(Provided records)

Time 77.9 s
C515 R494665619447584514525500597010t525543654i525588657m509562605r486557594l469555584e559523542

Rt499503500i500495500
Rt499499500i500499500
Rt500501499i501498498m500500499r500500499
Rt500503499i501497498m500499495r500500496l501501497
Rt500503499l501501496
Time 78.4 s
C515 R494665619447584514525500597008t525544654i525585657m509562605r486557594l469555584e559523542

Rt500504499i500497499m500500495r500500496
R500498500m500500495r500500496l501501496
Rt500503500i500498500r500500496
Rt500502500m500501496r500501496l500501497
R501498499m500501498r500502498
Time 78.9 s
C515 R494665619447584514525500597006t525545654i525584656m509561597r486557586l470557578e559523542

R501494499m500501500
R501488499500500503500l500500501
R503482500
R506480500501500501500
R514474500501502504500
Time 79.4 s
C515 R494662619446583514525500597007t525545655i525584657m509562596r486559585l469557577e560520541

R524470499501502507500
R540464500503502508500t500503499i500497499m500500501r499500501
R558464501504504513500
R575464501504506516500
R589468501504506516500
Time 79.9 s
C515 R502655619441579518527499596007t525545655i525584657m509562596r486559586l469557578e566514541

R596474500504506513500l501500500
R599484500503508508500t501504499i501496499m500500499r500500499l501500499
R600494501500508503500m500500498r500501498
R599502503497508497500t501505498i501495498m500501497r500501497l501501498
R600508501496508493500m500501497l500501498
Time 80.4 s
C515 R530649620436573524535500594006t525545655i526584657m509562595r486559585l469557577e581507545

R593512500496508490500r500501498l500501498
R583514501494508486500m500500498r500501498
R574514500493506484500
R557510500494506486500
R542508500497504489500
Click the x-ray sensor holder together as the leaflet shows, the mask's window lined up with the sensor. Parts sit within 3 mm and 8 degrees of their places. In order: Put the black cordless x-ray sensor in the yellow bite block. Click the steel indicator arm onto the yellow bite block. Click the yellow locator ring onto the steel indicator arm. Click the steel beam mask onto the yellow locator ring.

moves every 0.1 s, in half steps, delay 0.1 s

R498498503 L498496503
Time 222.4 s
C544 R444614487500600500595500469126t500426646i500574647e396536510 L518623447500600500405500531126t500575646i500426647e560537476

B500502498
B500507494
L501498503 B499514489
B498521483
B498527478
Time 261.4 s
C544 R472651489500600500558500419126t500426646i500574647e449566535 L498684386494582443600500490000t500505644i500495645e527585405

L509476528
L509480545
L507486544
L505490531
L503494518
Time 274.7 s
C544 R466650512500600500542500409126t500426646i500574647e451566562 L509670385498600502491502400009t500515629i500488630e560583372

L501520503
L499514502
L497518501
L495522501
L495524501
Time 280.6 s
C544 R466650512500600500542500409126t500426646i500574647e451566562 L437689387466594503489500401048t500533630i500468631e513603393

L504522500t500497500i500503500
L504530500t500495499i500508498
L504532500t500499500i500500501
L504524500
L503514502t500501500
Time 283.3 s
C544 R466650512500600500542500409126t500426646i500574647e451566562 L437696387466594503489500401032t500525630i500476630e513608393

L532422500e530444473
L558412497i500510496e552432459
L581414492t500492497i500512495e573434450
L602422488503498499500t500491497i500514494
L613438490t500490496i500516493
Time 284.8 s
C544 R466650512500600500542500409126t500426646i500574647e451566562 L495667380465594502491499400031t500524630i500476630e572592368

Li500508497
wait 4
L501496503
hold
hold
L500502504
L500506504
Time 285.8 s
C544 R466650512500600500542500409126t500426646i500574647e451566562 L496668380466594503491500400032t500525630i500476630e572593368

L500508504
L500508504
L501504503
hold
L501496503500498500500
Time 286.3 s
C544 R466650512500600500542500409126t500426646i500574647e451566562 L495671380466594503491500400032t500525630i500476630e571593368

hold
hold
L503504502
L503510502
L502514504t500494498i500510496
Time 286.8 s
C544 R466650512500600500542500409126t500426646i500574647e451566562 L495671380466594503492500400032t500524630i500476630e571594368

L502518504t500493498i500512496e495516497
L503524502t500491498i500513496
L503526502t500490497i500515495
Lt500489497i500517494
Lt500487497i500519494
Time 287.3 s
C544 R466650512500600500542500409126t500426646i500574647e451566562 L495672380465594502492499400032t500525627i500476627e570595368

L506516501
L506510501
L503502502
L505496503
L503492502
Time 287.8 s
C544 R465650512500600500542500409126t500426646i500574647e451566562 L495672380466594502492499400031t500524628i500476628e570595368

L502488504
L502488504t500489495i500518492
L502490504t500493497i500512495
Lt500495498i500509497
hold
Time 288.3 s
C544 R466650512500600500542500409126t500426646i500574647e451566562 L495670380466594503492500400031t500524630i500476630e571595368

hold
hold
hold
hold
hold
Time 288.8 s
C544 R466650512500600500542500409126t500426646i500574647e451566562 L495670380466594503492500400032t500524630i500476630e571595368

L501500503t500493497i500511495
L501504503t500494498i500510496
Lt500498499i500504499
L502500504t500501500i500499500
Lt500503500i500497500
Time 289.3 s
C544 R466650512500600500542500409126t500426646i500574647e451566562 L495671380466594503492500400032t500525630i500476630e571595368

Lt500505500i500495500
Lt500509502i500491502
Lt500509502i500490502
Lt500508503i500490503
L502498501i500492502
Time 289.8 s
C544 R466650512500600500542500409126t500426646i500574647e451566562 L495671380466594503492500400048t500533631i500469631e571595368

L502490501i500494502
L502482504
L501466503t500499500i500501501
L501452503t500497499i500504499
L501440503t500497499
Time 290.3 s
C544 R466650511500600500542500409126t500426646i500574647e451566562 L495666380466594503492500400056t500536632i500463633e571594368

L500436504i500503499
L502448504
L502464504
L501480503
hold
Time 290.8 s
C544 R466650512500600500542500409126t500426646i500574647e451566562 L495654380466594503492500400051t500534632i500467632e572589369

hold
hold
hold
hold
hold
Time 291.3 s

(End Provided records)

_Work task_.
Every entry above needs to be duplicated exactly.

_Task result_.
Time 77.9 s
C515 R494665619447584514525500597010t525543654i525588657m509562605r486557594l469555584e559523542

Rt499503500i500495500
Rt499499500i500499500
Rt500501499i501498498m500500499r500500499
Rt500503499i501497498m500499495r500500496l501501497
Rt500503499l501501496
Time 78.4 s
C515 R494665619447584514525500597008t525544654i525585657m509562605r486557594l469555584e559523542

Rt500504499i500497499m500500495r500500496
R500498500m500500495r500500496l501501496
Rt500503500i500498500r500500496
Rt500502500m500501496r500501496l500501497
R501498499m500501498r500502498
Time 78.9 s
C515 R494665619447584514525500597006t525545654i525584656m509561597r486557586l470557578e559523542

R501494499m500501500
R501488499500500503500l500500501
R503482500
R506480500501500501500
R514474500501502504500
Time 79.4 s
C515 R494662619446583514525500597007t525545655i525584657m509562596r486559585l469557577e560520541

R524470499501502507500
R540464500503502508500t500503499i500497499m500500501r499500501
R558464501504504513500
R575464501504506516500
R589468501504506516500
Time 79.9 s
C515 R502655619441579518527499596007t525545655i525584657m509562596r486559586l469557578e566514541

R596474500504506513500l501500500
R599484500503508508500t501504499i501496499m500500499r500500499l501500499
R600494501500508503500m500500498r500501498
R599502503497508497500t501505498i501495498m500501497r500501497l501501498
R600508501496508493500m500501497l500501498
Time 80.4 s
C515 R530649620436573524535500594006t525545655i526584657m509562595r486559585l469557577e581507545

R593512500496508490500r500501498l500501498
R583514501494508486500m500500498r500501498
R574514500493506484500
R557510500494506486500
R542508500497504489500
Click the x-ray sensor holder together as the leaflet shows, the mask's window lined up with the sensor. Parts sit within 3 mm and 8 degrees of their places. In order: Put the black cordless x-ray sensor in the yellow bite block. Click the steel indicator arm onto the yellow bite block. Click the yellow locator ring onto the steel indicator arm. Click the steel beam mask onto the yellow locator ring.

moves every 0.1 s, in half steps, delay 0.1 s

R498498503 L498496503
Time 222.4 s
C544 R444614487500600500595500469126t500426646i500574647e396536510 L518623447500600500405500531126t500575646i500426647e560537476

B500502498
B500507494
L501498503 B499514489
B498521483
B498527478
Time 261.4 s
C544 R472651489500600500558500419126t500426646i500574647e449566535 L498684386494582443600500490000t500505644i500495645e527585405

L509476528
L509480545
L507486544
L505490531
L503494518
Time 274.7 s
C544 R466650512500600500542500409126t500426646i500574647e451566562 L509670385498600502491502400009t500515629i500488630e560583372

L501520503
L499514502
L497518501
L495522501
L495524501
Time 280.6 s
C544 R466650512500600500542500409126t500426646i500574647e451566562 L437689387466594503489500401048t500533630i500468631e513603393

L504522500t500497500i500503500
L504530500t500495499i500508498
L504532500t500499500i500500501
L504524500
L503514502t500501500
Time 283.3 s
C544 R466650512500600500542500409126t500426646i500574647e451566562 L437696387466594503489500401032t500525630i500476630e513608393

L532422500e530444473
L558412497i500510496e552432459
L581414492t500492497i500512495e573434450
L602422488503498499500t500491497i500514494
L613438490t500490496i500516493
Time 284.8 s
C544 R466650512500600500542500409126t500426646i500574647e451566562 L495667380465594502491499400031t500524630i500476630e572592368

Li500508497
wait 4
L501496503
hold
hold
L500502504
L500506504
Time 285.8 s
C544 R466650512500600500542500409126t500426646i500574647e451566562 L496668380466594503491500400032t500525630i500476630e572593368

L500508504
L500508504
L501504503
hold
L501496503500498500500
Time 286.3 s
C544 R466650512500600500542500409126t500426646i500574647e451566562 L495671380466594503491500400032t500525630i500476630e571593368

hold
hold
L503504502
L503510502
L502514504t500494498i500510496
Time 286.8 s
C544 R466650512500600500542500409126t500426646i500574647e451566562 L495671380466594503492500400032t500524630i500476630e571594368

L502518504t500493498i500512496e495516497
L503524502t500491498i500513496
L503526502t500490497i500515495
Lt500489497i500517494
Lt500487497i500519494
Time 287.3 s
C544 R466650512500600500542500409126t500426646i500574647e451566562 L495672380465594502492499400032t500525627i500476627e570595368

L506516501
L506510501
L503502502
L505496503
L503492502
Time 287.8 s
C544 R465650512500600500542500409126t500426646i500574647e451566562 L495672380466594502492499400031t500524628i500476628e570595368

L502488504
L502488504t500489495i500518492
L502490504t500493497i500512495
Lt500495498i500509497
hold
Time 288.3 s
C544 R466650512500600500542500409126t500426646i500574647e451566562 L495670380466594503492500400031t500524630i500476630e571595368

hold
hold
hold
hold
hold
Time 288.8 s
C544 R466650512500600500542500409126t500426646i500574647e451566562 L495670380466594503492500400032t500524630i500476630e571595368

L501500503t500493497i500511495
L501504503t500494498i500510496
Lt500498499i500504499
L502500504t500501500i500499500
Lt500503500i500497500
Time 289.3 s
C544 R466650512500600500542500409126t500426646i500574647e451566562 L495671380466594503492500400032t500525630i500476630e571595368

Lt500505500i500495500
Lt500509502i500491502
Lt500509502i500490502
Lt500508503i500490503
L502498501i500492502
Time 289.8 s
C544 R466650512500600500542500409126t500426646i500574647e451566562 L495671380466594503492500400048t500533631i500469631e571595368

L502490501i500494502
L502482504
L501466503t500499500i500501501
L501452503t500497499i500504499
L501440503t500497499
Time 290.3 s
C544 R466650511500600500542500409126t500426646i500574647e451566562 L495666380466594503492500400056t500536632i500463633e571594368

L500436504i500503499
L502448504
L502464504
L501480503
hold
Time 290.8 s
C544 R466650512500600500542500409126t500426646i500574647e451566562 L495654380466594503492500400051t500534632i500467632e572589369

hold
hold
hold
hold
hold
Time 291.3 s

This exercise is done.